New Classificatory Schema?

To replicate this obvious farce of a classification elsewhere in the world, the following random exercise is not such an indistinct scenario for universal, everyday, referencing:
 
  • Australia hence becomes “sub-Great Sandy Australia” after the hot deserts that cover much of west and central Australia.
  • East Russia, east of the Urals, becomes “sub-Siberia Asia”.
  • China, Japan and Indonesia are reclassified “sub-Gobi Asia”.
  • Bhutan, Nepal, Pakistan, India, Sri Lanka, Bangladesh, Myanmar, Thailand, Laos, Cambodia and Vietnam become “sub-Himalaya Asia
  • All of Europe is “sub-Arctic Europe”.
  • Most of England, central and southern counties, is renamed “sub-Pennines Europe”.
  • East/southeast France, Italy, Slovenia, Croatia are “sub-Alps Europe
  • The Americas become “sub-Arctic Americas”.
  • All of South America, south of the Amazon, is proclaimed “sub-Amazon South America”; Chile could be “sub-Atacama South America”.
  • Most of New Zealand’s South Island is renamed “sub-Southern Alps New Zealand”.
  • Mexico, Guatemala, Honduras, Nicaragua, Costa Rica and Panama become “sub-Rocky North America”.
  • The entire Caribbean becomes “sub-Appalachian Americas”.            

Racist Geopolitical Signature

So, rather than some benign construct, “sub-Saharan Africa” is, in the end, an outlandish nomenclatural code that its users employ to depict an African-led “sovereign” state – anywhere in Africa, as distinct from an Arab-led one. It is the users’ non-inclusion of the Sudan in this grouping (despite its majority African population and geographical location) but its inclusion of South Africa only after the latter’s 1994 liberation that gives the game away! More seriously to the point, “sub-Saharan Africa” is employed to create the stunning effect of a supposedly shrinking African geographical landmass in the popular imagination, coupled with the continent’s supposedly attendant geostrategic global “irrelevance”.

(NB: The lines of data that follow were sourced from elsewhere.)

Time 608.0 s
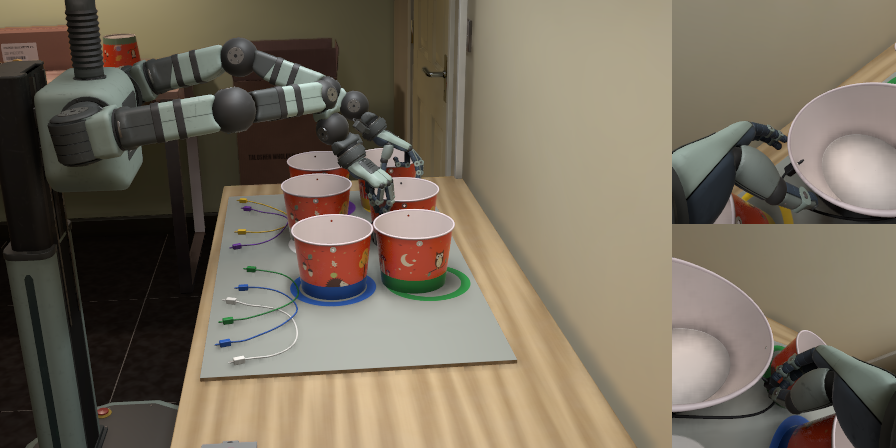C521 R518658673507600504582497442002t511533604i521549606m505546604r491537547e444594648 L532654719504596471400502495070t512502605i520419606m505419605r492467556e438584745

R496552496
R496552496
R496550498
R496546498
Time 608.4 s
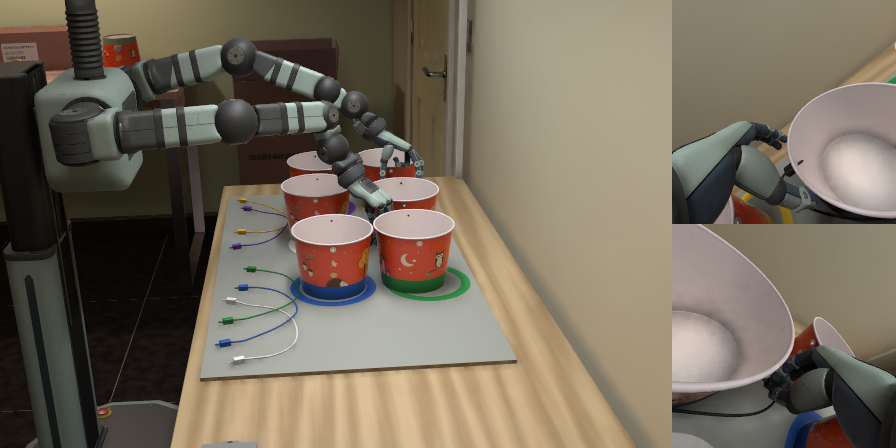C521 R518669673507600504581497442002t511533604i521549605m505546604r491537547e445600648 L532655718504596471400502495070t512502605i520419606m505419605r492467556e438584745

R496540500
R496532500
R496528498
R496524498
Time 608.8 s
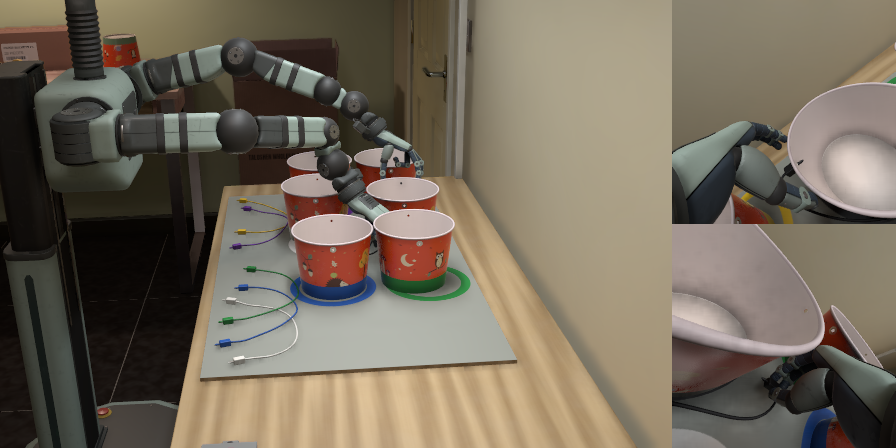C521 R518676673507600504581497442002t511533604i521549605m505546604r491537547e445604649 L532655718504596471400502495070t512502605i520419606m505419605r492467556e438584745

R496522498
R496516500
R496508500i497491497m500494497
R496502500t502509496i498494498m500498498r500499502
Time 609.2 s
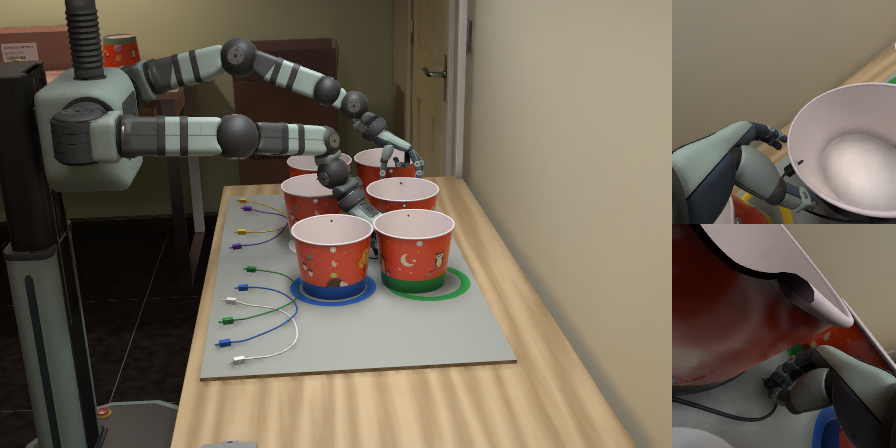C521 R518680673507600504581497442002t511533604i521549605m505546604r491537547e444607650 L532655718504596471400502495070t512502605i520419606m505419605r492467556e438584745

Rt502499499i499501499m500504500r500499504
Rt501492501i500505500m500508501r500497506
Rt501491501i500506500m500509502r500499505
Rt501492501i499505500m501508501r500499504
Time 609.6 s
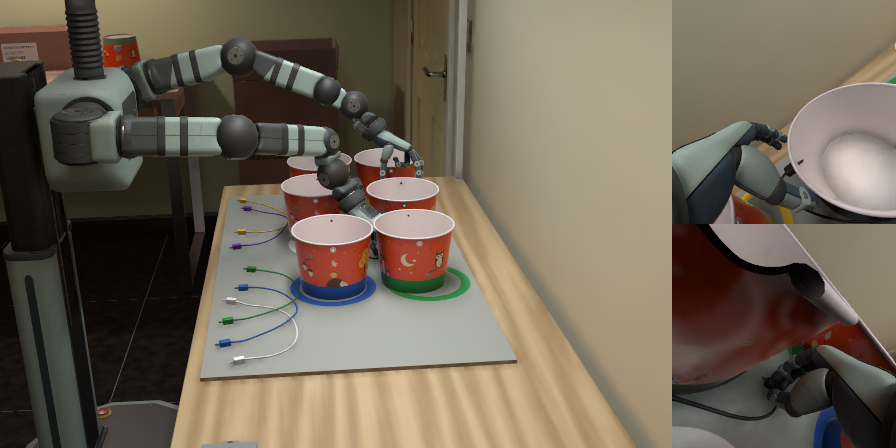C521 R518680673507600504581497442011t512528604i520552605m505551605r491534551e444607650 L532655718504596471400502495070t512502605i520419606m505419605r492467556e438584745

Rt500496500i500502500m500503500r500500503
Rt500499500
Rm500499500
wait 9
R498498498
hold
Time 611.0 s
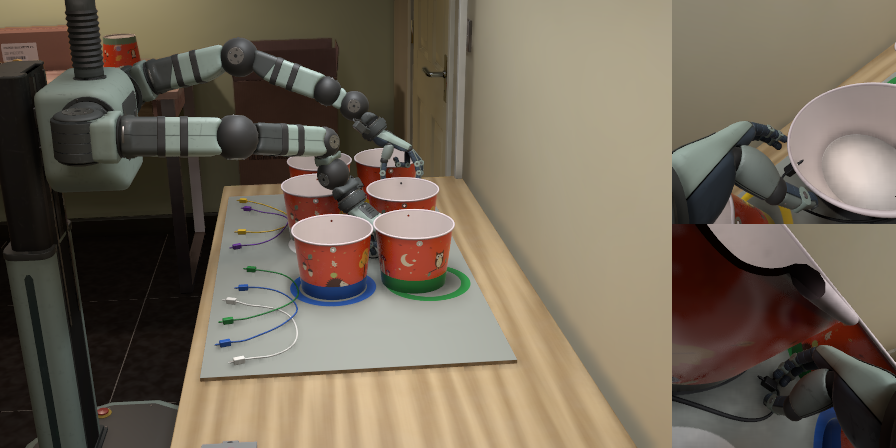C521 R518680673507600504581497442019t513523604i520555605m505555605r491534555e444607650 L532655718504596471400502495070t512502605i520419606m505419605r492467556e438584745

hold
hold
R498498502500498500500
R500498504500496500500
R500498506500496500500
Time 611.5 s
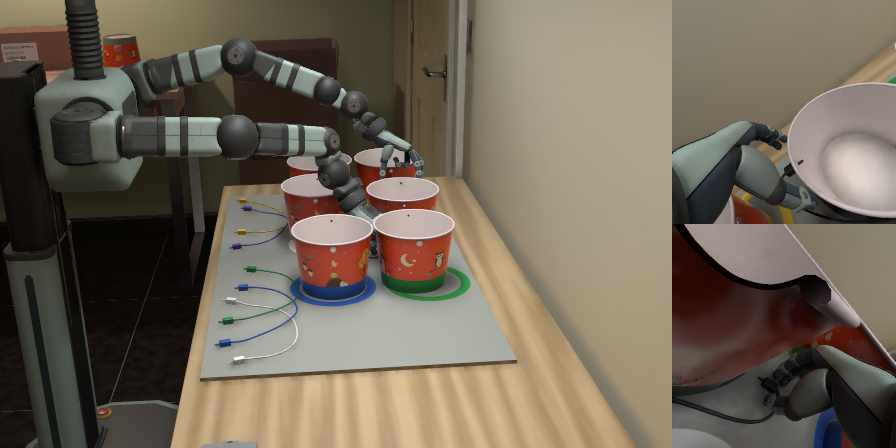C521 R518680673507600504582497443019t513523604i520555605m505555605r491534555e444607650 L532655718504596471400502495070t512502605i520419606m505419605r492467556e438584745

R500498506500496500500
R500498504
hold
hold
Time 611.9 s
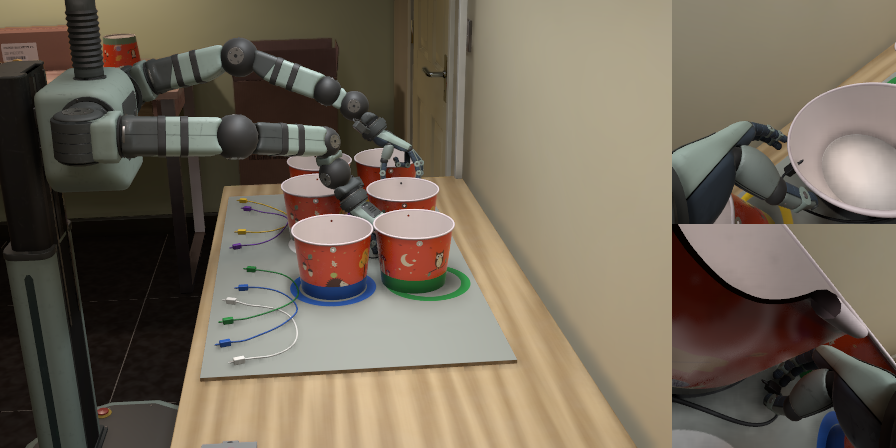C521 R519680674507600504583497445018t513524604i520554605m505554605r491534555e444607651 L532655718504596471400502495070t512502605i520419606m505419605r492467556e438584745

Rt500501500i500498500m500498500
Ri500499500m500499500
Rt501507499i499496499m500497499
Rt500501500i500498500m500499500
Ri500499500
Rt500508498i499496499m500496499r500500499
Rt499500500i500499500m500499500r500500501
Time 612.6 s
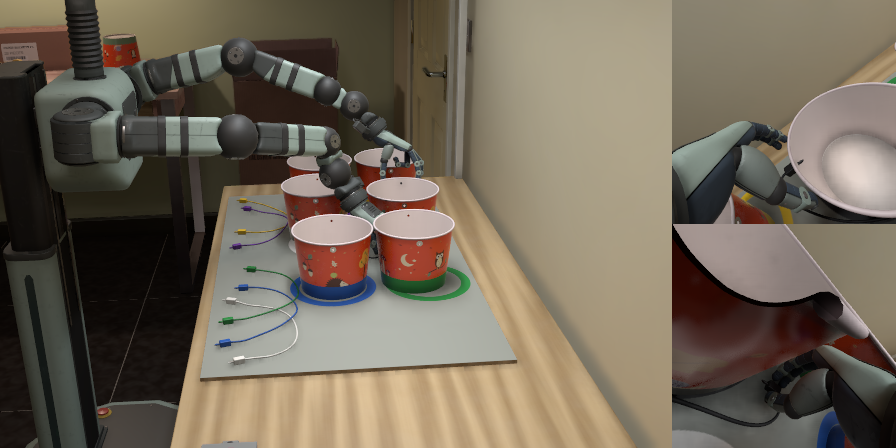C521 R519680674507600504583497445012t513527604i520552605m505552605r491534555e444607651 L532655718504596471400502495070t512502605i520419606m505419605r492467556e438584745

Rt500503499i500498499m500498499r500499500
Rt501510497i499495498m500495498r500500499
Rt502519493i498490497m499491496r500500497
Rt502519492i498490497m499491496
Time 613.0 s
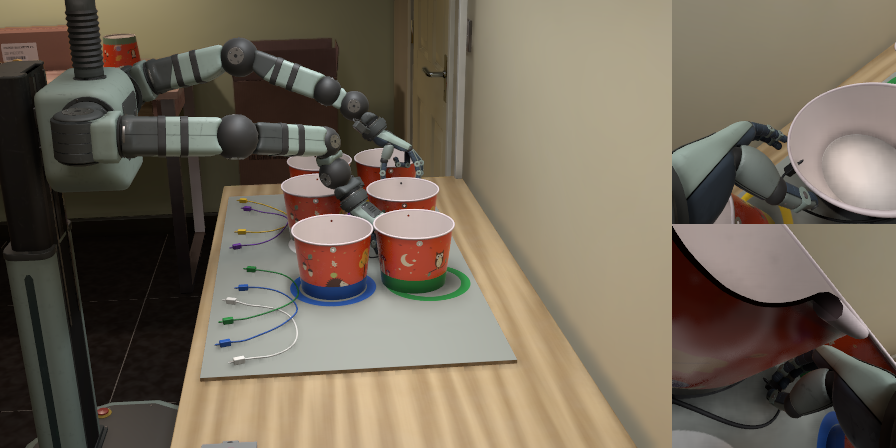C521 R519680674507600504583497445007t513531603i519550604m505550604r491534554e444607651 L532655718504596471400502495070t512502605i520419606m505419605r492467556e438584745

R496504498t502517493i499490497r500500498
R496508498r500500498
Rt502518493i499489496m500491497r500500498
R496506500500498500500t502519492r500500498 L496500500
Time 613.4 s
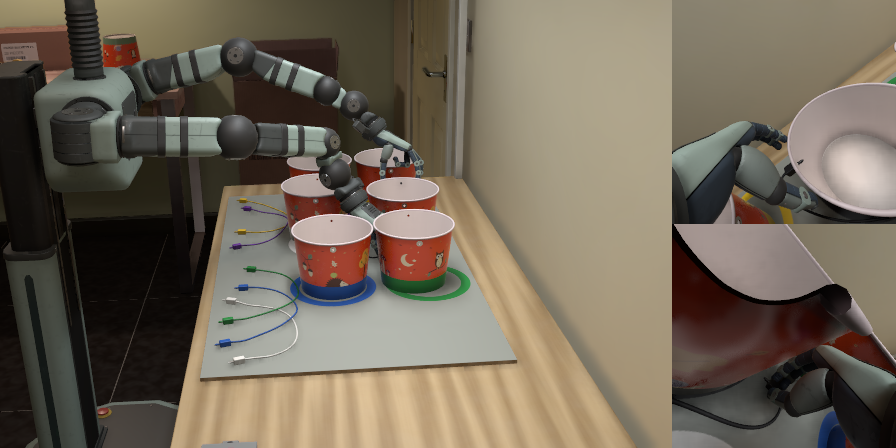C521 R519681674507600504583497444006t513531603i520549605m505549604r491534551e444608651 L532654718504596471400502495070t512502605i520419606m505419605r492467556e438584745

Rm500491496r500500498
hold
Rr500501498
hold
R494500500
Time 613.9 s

“sub-Saharan Africa” is undoubtedly a racist geopolitical signature in which its users aim repeatedly to present the imagery of the desolation, aridity, and “hopelessness” of a desert environment. This is despite the fact that the overwhelming majority of 1 billion Africans do not live anywhere close to the Sahara, nor are their lives so affected by the implied impact of the very loaded meaning that this dogma intends to convey. Unless this steadily pervasive use of “sub-Saharan Africa” is robustly challenged by rigorous African-centred scholarship and publicity work, its proponents will succeed, eventually, in substituting the name of the continent “Africa” with “sub-Saharan Africa” and the name of its peoples, “Africans”, with “sub-Saharan Africans” or, worse still, “sub-Saharans” in the realm of public memory and reckoning.
 
 
This essay is a slightly updated version of a paper entitled “What is ‘sub-Saharan Africa’?” read by the late Professor Herbert Ekwe-Ekwe at the IDeoGRAMS Conference, University of Leicester, on 14 September 2007.